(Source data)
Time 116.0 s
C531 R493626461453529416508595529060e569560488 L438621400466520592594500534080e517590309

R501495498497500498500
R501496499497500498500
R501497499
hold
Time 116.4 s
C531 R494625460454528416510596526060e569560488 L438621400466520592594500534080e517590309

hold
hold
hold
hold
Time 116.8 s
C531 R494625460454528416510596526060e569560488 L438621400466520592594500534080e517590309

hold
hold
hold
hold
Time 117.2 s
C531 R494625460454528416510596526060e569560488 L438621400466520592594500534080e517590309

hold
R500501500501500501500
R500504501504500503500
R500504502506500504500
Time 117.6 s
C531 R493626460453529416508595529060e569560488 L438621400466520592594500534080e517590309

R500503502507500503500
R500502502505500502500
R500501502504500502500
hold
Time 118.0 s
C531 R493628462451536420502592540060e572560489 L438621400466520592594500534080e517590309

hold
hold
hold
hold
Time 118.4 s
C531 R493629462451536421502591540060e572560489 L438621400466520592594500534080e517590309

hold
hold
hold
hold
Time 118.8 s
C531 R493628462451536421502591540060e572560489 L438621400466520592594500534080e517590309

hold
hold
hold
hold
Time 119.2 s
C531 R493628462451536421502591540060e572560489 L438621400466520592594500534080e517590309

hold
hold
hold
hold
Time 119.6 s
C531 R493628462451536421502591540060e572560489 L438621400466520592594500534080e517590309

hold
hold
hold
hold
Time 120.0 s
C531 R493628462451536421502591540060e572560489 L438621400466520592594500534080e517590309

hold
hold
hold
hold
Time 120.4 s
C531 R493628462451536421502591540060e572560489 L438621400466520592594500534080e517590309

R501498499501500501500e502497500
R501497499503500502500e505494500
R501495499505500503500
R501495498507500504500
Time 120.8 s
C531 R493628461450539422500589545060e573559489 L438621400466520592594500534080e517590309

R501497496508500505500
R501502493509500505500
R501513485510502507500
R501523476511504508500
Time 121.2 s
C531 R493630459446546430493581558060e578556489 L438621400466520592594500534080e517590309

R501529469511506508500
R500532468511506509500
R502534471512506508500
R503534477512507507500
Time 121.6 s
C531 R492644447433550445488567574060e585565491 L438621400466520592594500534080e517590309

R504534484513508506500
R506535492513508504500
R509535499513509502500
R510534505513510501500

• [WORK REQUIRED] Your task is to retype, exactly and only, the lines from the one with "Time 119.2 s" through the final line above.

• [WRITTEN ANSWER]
Time 119.2 s
C531 R493628462451536421502591540060e572560489 L438621400466520592594500534080e517590309

hold
hold
hold
hold
Time 119.6 s
C531 R493628462451536421502591540060e572560489 L438621400466520592594500534080e517590309

hold
hold
hold
hold
Time 120.0 s
C531 R493628462451536421502591540060e572560489 L438621400466520592594500534080e517590309

hold
hold
hold
hold
Time 120.4 s
C531 R493628462451536421502591540060e572560489 L438621400466520592594500534080e517590309

R501498499501500501500e502497500
R501497499503500502500e505494500
R501495499505500503500
R501495498507500504500
Time 120.8 s
C531 R493628461450539422500589545060e573559489 L438621400466520592594500534080e517590309

R501497496508500505500
R501502493509500505500
R501513485510502507500
R501523476511504508500
Time 121.2 s
C531 R493630459446546430493581558060e578556489 L438621400466520592594500534080e517590309

R501529469511506508500
R500532468511506509500
R502534471512506508500
R503534477512507507500
Time 121.6 s
C531 R492644447433550445488567574060e585565491 L438621400466520592594500534080e517590309

R504534484513508506500
R506535492513508504500
R509535499513509502500
R510534505513510501500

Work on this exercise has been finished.